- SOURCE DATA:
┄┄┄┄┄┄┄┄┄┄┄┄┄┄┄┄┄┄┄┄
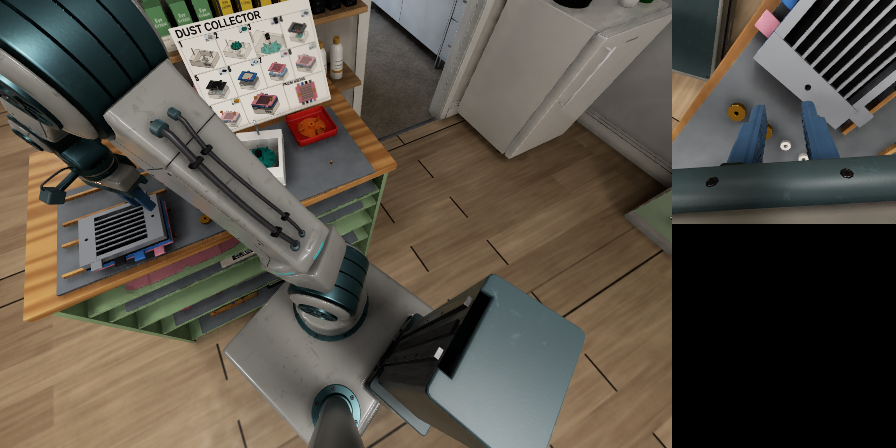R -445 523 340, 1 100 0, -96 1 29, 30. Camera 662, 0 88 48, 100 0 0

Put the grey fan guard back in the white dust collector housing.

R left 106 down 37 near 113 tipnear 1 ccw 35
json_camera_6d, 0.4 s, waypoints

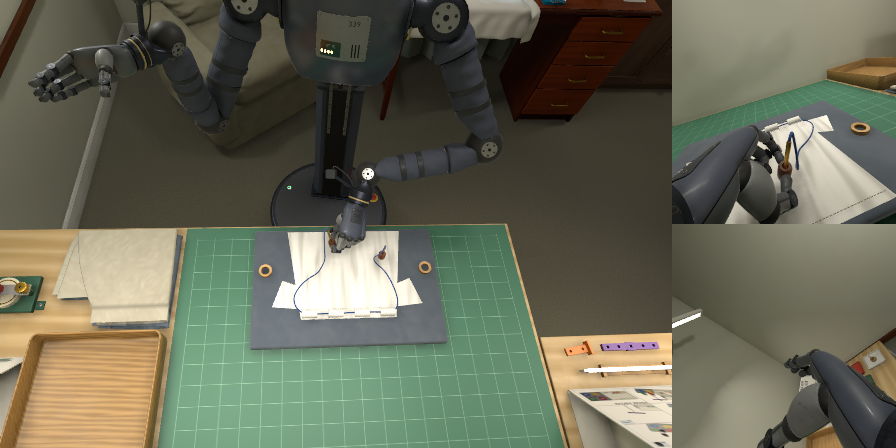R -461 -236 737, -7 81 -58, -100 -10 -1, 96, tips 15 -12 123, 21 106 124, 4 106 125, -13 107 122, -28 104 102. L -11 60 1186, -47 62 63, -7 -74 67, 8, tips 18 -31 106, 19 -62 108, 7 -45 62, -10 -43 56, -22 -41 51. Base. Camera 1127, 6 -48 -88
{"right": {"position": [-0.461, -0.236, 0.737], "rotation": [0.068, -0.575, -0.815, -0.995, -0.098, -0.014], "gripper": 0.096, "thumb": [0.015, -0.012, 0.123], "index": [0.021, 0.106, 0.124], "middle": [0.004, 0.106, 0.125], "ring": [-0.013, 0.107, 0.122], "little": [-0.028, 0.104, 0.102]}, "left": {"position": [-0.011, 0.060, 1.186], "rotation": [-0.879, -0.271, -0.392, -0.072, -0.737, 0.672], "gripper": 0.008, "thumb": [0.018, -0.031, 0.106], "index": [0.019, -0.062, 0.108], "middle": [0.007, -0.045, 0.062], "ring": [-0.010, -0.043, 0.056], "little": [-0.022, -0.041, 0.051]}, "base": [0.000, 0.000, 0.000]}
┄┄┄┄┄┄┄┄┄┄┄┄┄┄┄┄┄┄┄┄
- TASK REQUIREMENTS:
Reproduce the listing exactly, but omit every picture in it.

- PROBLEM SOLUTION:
R -445 523 340, 1 100 0, -96 1 29, 30. Camera 662, 0 88 48, 100 0 0

Put the grey fan guard back in the white dust collector housing.

R left 106 down 37 near 113 tipnear 1 ccw 35
json_camera_6d, 0.4 s, waypoints

R -461 -236 737, -7 81 -58, -100 -10 -1, 96, tips 15 -12 123, 21 106 124, 4 106 125, -13 107 122, -28 104 102. L -11 60 1186, -47 62 63, -7 -74 67, 8, tips 18 -31 106, 19 -62 108, 7 -45 62, -10 -43 56, -22 -41 51. Base. Camera 1127, 6 -48 -88
{"right": {"position": [-0.461, -0.236, 0.737], "rotation": [0.068, -0.575, -0.815, -0.995, -0.098, -0.014], "gripper": 0.096, "thumb": [0.015, -0.012, 0.123], "index": [0.021, 0.106, 0.124], "middle": [0.004, 0.106, 0.125], "ring": [-0.013, 0.107, 0.122], "little": [-0.028, 0.104, 0.102]}, "left": {"position": [-0.011, 0.060, 1.186], "rotation": [-0.879, -0.271, -0.392, -0.072, -0.737, 0.672], "gripper": 0.008, "thumb": [0.018, -0.031, 0.106], "index": [0.019, -0.062, 0.108], "middle": [0.007, -0.045, 0.062], "ring": [-0.010, -0.043, 0.056], "little": [-0.022, -0.041, 0.051]}, "base": [0.000, 0.000, 0.000]}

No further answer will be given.